Dr Reddan concluded:
“In my opinion, Ms Rigg’s reports of voices and visions represent what a rather suggestible and immature person would regard as a mental illness.
Even if one did accept that Ms Rigg is suffered from a major mental illness, the relationship of it to the alleged offences is also problematic. As previously stated, it is clear that Ms Rigg did not always act on the instructions of “Michelle” and, indeed, it would appear, even if one accepted her account, as previously stated, that she only acted on them once, and thus it is difficult to see how she could be regarded as being deprived of the ability to control her actions. Ms Rigg’s telephoning of the police and her tearful confession to them about what she had done suggests, that she was not deprived of the capacity to know that she ought not to have done the act or offence with which she was charged and, clearly, her actions at the time indicate that she knew the nature and quality of her own behaviour, indicating that she was not deprived of the capacity to understand what she was doing.
In addition, as previously alluded to, it would appear that the police made no further enquiries, other than taking a statement from the store attendant and from themselves. They did not search Ms Rigg’s abode, even though when they arrived to collect her, she was standing in the street where she was residing, she was no longer wearing her jacket or the bicycle helmet. She provided them with the store attendant’s wallet, but the bulk of the stolen money that had been in it was gone and the police appear not to have made any further enquiries or sought any information about where that money was. It would also appear that they did not seek any statements from any of the neighbours, nor did they question to whom she was speaking on her telephone during the early morning hours. It is difficult to believe that the neighbour, Ms Rigg, now refers to, was not questioned and this also raises questions about her account of what occurred. It seems that it was merely accepted that the imaginary friend, Michelle, had told her to hide the money or put it somewhere else. There is an equally plausible possibility which would account for these actions and the lack of police investigation makes it difficult to provide a clearer assessment in this case.”

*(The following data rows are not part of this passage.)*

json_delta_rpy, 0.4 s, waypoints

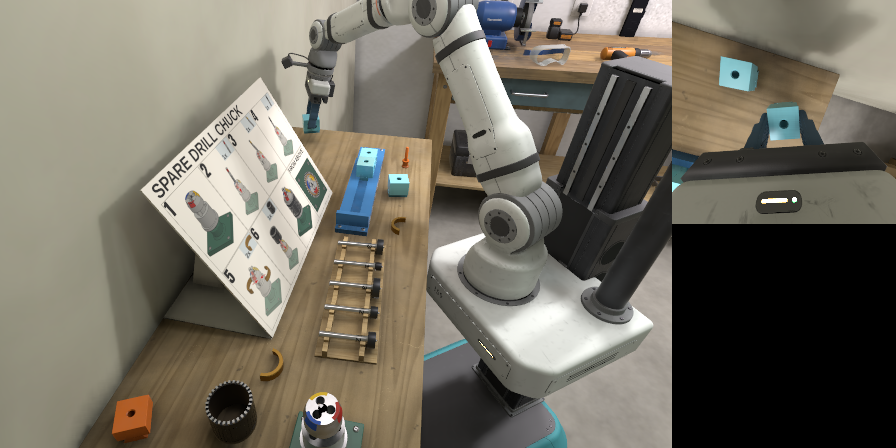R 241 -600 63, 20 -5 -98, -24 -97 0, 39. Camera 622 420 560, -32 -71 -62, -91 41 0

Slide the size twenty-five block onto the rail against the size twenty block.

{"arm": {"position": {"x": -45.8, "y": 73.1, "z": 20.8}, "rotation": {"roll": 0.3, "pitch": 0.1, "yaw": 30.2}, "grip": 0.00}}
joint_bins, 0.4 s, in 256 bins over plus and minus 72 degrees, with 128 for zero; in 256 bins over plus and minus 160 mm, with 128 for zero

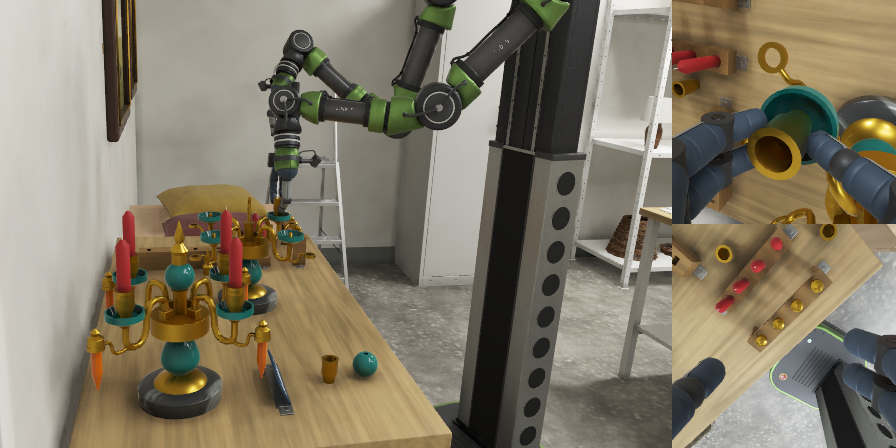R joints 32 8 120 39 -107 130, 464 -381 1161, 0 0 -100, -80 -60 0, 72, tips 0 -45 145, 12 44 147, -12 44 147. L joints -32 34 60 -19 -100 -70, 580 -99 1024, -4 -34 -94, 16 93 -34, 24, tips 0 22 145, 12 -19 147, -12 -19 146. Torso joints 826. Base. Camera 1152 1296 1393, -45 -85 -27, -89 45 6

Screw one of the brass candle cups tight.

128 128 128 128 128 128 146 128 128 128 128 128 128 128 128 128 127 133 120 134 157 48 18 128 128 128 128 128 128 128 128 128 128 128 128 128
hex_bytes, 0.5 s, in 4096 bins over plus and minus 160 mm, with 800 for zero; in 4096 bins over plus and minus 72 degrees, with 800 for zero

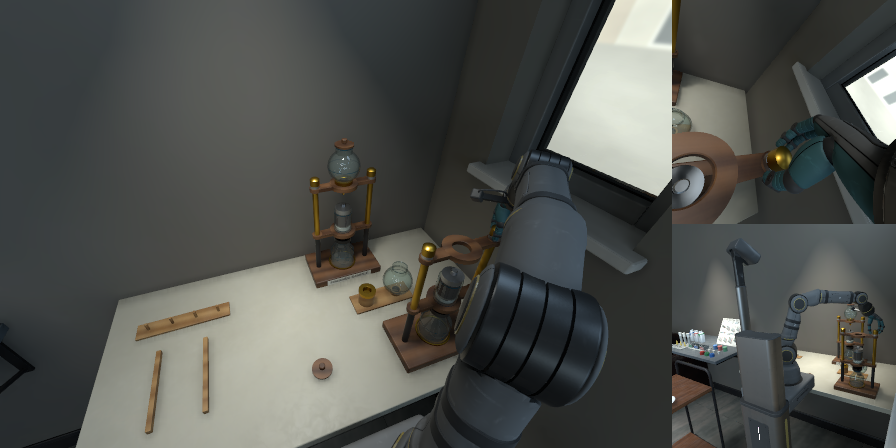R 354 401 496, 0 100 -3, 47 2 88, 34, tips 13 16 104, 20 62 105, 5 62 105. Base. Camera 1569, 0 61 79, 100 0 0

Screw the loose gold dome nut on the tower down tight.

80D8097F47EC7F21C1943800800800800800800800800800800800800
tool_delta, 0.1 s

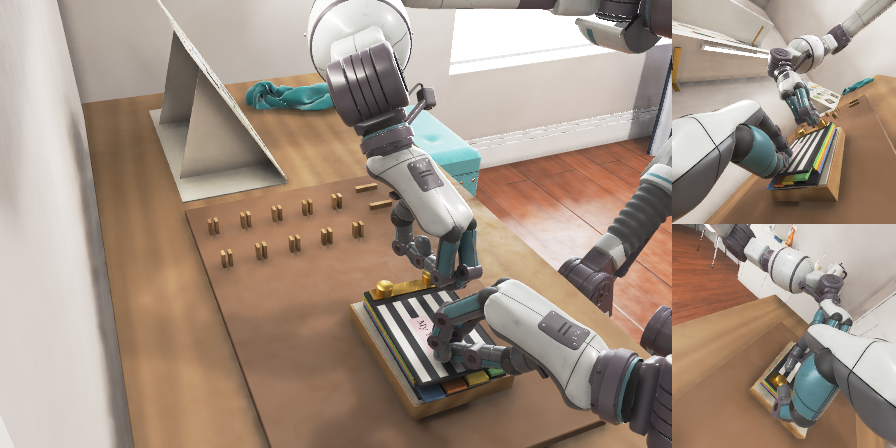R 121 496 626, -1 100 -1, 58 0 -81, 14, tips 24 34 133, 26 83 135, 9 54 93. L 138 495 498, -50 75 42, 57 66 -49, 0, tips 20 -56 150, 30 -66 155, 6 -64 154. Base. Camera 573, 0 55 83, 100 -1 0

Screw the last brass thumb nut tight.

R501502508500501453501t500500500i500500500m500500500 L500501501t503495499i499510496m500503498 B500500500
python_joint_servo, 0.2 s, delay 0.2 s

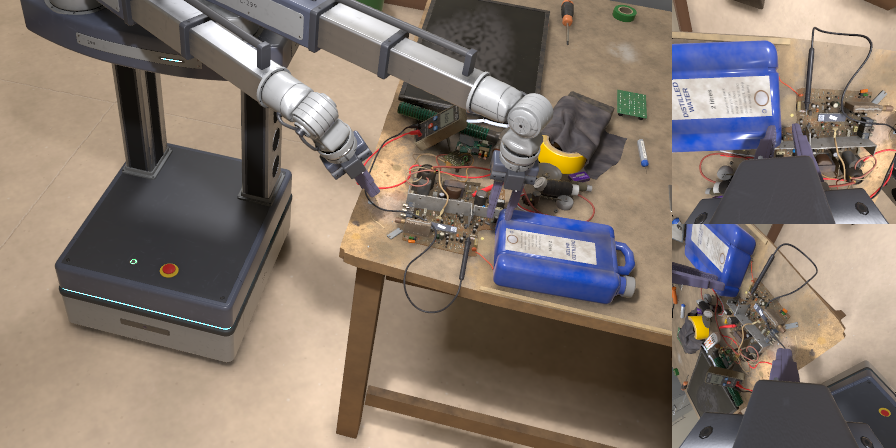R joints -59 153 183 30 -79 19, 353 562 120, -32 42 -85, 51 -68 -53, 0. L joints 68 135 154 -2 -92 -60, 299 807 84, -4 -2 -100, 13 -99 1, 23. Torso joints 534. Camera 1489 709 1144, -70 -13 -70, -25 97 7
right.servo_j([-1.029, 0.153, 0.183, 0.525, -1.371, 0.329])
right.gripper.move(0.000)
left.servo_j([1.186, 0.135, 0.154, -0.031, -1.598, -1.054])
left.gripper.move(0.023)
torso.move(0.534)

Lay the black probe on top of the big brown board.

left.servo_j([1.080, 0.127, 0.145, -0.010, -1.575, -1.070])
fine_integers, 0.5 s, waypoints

Dr Reddan also considered it highly unusual for someone with florid hallucinatory phenomena to not only lose them completely within a few weeks but also to develop insight as the Defendant exhibited to Dr Kovacevic on 23 July 2012. To have a complete resolution of psychotic symptoms and insight into them in such a person in that length of time “would be really pretty extraordinary”.

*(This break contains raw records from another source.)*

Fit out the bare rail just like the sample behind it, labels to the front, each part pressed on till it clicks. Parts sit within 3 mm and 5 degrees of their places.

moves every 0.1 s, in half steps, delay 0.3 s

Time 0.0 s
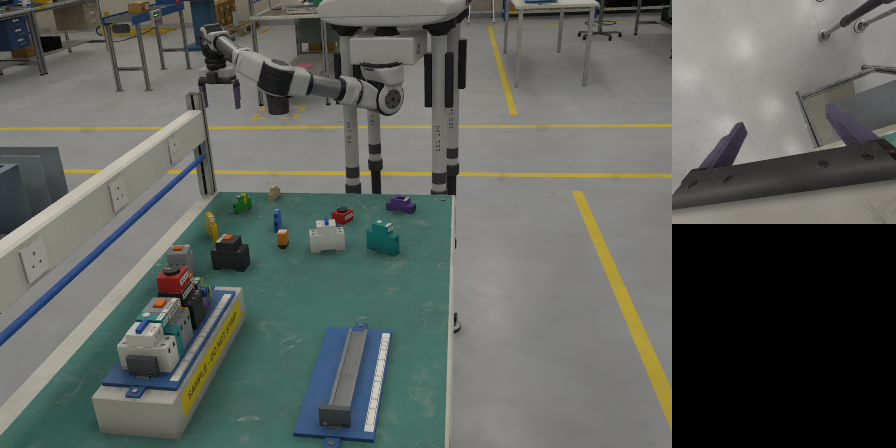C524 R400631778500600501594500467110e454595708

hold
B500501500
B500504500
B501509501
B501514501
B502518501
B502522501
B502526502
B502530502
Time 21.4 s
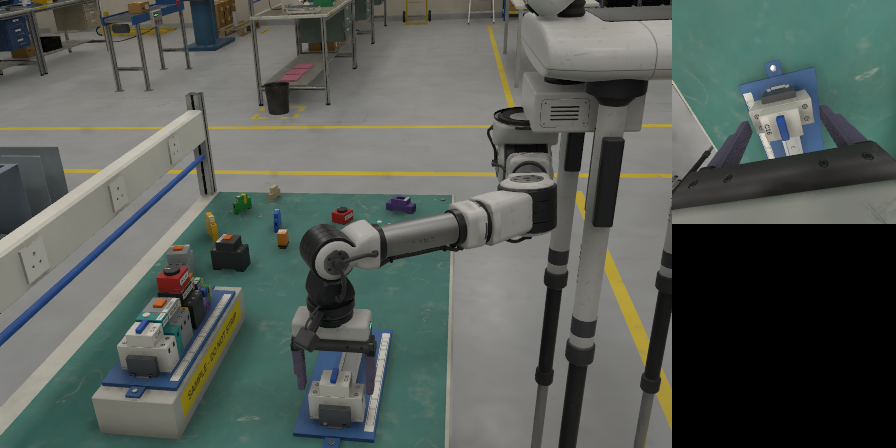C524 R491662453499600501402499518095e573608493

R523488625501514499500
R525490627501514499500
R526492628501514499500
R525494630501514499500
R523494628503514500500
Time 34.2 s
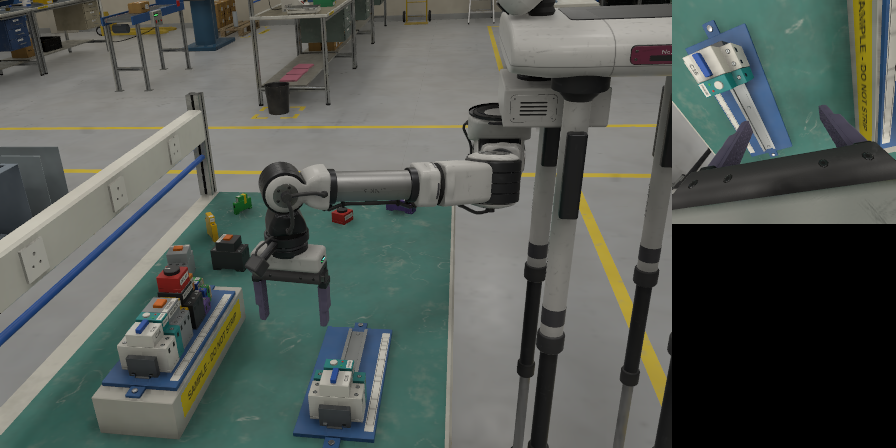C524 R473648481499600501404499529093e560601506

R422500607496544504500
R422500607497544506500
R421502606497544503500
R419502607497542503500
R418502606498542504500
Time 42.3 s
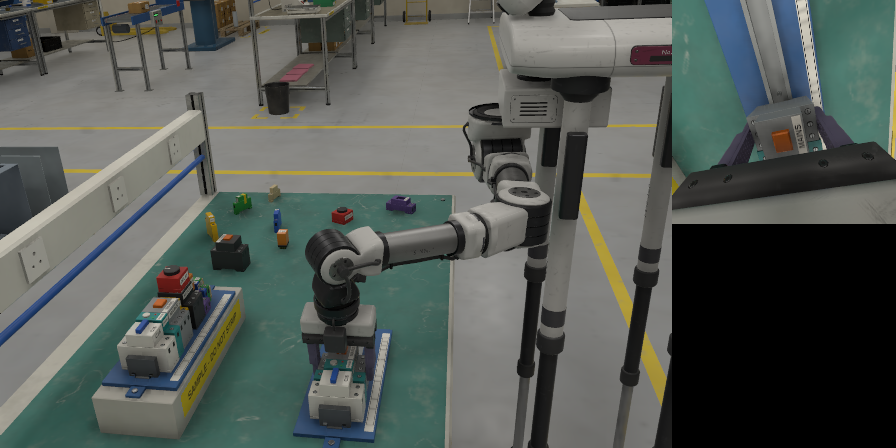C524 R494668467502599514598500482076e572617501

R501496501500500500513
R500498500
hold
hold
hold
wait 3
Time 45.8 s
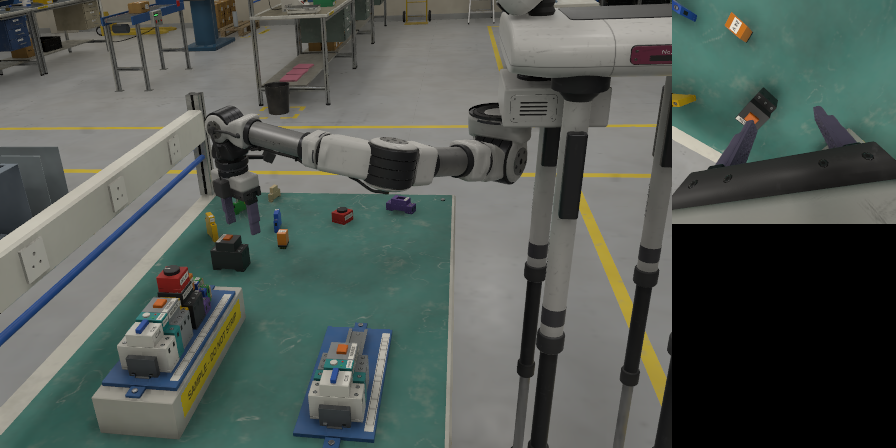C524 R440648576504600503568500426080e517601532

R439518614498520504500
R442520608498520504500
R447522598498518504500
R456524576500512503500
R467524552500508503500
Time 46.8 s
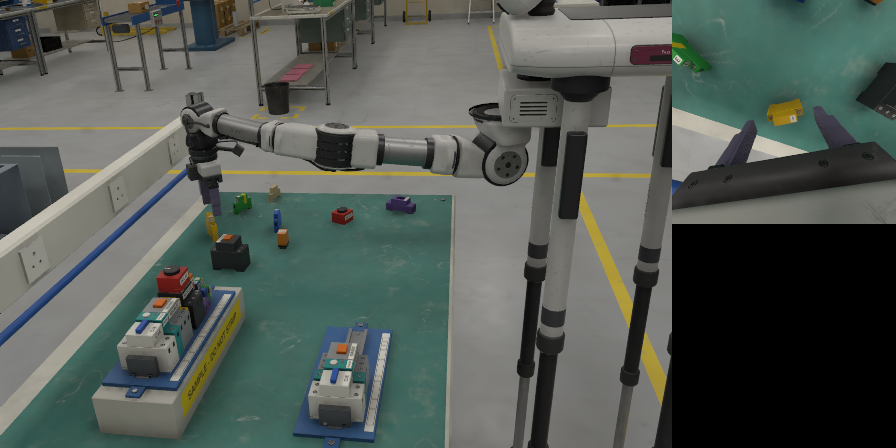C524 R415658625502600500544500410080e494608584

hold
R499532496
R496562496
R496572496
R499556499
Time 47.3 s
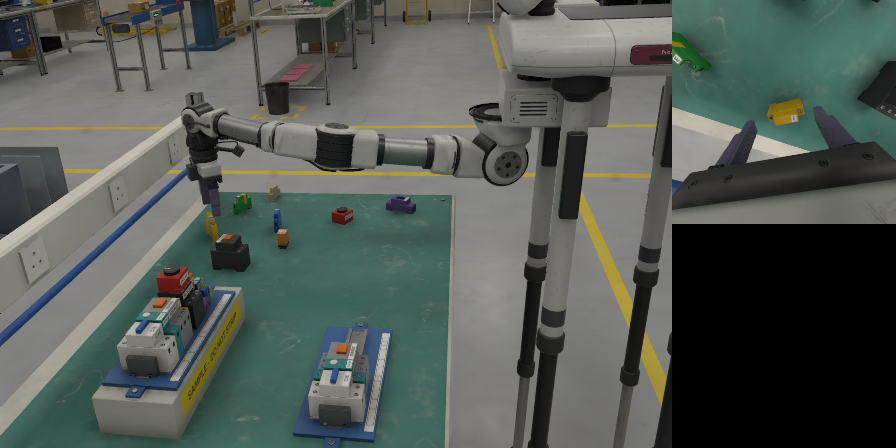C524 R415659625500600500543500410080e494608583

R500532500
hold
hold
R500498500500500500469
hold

I accept Dr Reddan’s opinion that the absence of other indicia is highly unusual, and consistent with the Defendant not suffering from schizophrenia at the time of the alleged offences. I accept the Defendant’s displayed “symptoms” were behaviourally based and not as a consequence of any mental illness. I am satisfied to the requisite standard that the defendant was not suffering from a mental illness at the time of the alleged offences.
This conclusion is consistent with the advice I have received from the assisting psychiatrists. I found that advice particularly helpful in considering the conflicting opinions of Dr Kovacevic and Dr Reddan.
Conclusion
Whilst the Defendant may have believed she was mentally ill, the Defendant was not suffering from unsoundness of mind at the time of the alleged offences.
I accept the Defendant is currently fit for trial. There is no reason why the alleged offences ought not proceed according to law.
I order:
1. At the time of each of the alleged offences the subject of the reference, the Defendant was not suffering from unsoundness of mind as defined in the Schedule to the Mental Health Act 2000;
2. In respect of each of the alleged offences, the Defendant is fit for trial;
3. Each of the alleged offences is to proceed according to law;
4. Copies of the reports are to be released to the parties in the criminal proceedings.